さらに出世の階段をかけのぼり、本府省課長(50歳)になれば1253万4000円、本府省局長は1765万3000円、頂点である事務次官に就けば2317万5000円を手にすることができる。

加えて、民間の退職平均給付額(2018年、大学・大学院卒の管理・事務・技術職)が勤続25~29年で1216万円、「30~34年」1582万円、「35年以上」1997万円となっていることを考えれば、国家公務員(常勤)の定年退職金は平均約2100万円、地方公務員(25年以上勤務)は平均約2130万円というのも悪くはない。

「打ったら拝まれる 三振やったらどやされる 振らなどっちもない 信じて振るだけや」。
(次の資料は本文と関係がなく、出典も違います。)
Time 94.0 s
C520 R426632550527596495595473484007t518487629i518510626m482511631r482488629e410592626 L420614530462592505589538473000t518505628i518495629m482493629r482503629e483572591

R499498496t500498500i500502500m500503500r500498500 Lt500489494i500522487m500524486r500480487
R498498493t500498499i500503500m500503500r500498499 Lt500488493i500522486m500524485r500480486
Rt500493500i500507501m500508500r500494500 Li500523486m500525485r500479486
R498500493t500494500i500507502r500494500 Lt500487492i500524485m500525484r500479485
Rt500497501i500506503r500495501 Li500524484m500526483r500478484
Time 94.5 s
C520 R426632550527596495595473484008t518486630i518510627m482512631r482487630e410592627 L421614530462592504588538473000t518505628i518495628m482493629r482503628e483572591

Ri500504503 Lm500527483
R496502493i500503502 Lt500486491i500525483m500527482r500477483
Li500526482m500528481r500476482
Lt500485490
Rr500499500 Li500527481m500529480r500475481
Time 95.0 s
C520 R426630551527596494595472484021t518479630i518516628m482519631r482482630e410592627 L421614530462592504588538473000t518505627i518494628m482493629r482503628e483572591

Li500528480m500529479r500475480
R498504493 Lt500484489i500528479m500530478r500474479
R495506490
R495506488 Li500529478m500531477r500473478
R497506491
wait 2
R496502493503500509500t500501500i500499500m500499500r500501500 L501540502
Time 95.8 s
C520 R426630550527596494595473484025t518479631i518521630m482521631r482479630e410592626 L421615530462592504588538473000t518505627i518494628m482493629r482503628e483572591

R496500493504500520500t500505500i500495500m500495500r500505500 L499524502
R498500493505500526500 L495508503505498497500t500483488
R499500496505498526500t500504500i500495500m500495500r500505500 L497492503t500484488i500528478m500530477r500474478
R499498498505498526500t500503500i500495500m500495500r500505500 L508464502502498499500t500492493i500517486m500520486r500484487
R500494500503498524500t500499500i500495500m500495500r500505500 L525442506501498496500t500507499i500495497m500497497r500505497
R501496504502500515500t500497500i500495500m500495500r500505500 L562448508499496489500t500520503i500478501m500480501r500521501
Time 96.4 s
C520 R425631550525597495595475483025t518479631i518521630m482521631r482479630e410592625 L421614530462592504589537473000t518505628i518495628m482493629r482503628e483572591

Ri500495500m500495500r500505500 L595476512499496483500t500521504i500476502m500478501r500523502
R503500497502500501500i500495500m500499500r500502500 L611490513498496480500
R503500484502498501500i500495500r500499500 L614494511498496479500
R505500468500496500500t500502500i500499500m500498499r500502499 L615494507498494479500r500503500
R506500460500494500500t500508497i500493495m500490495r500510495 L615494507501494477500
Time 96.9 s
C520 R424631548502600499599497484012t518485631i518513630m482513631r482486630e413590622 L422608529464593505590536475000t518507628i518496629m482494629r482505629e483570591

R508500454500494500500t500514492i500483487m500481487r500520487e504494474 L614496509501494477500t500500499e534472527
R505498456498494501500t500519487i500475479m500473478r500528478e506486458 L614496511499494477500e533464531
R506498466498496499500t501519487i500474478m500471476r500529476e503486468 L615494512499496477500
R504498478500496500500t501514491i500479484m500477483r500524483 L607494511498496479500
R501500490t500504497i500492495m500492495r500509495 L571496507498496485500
かつてスポーツ用品大手ナイキのCMで、通算525本塁打を放ち球界を盛り上げた清原和博氏が苦悩を打ち明けるようなシーンは話題を呼んだ。

公に奉仕する姿に応援コメントも

人々の関心を集め、様々なバッシングにも見舞われるという点は公務員も同じだが、職務の重要性から常に完璧を求められ、成果が見えにくい世界は「できて当たり前 失敗しなくても怒鳴られる 特に旨味もない あるのは使命感だけや」といったところだろう。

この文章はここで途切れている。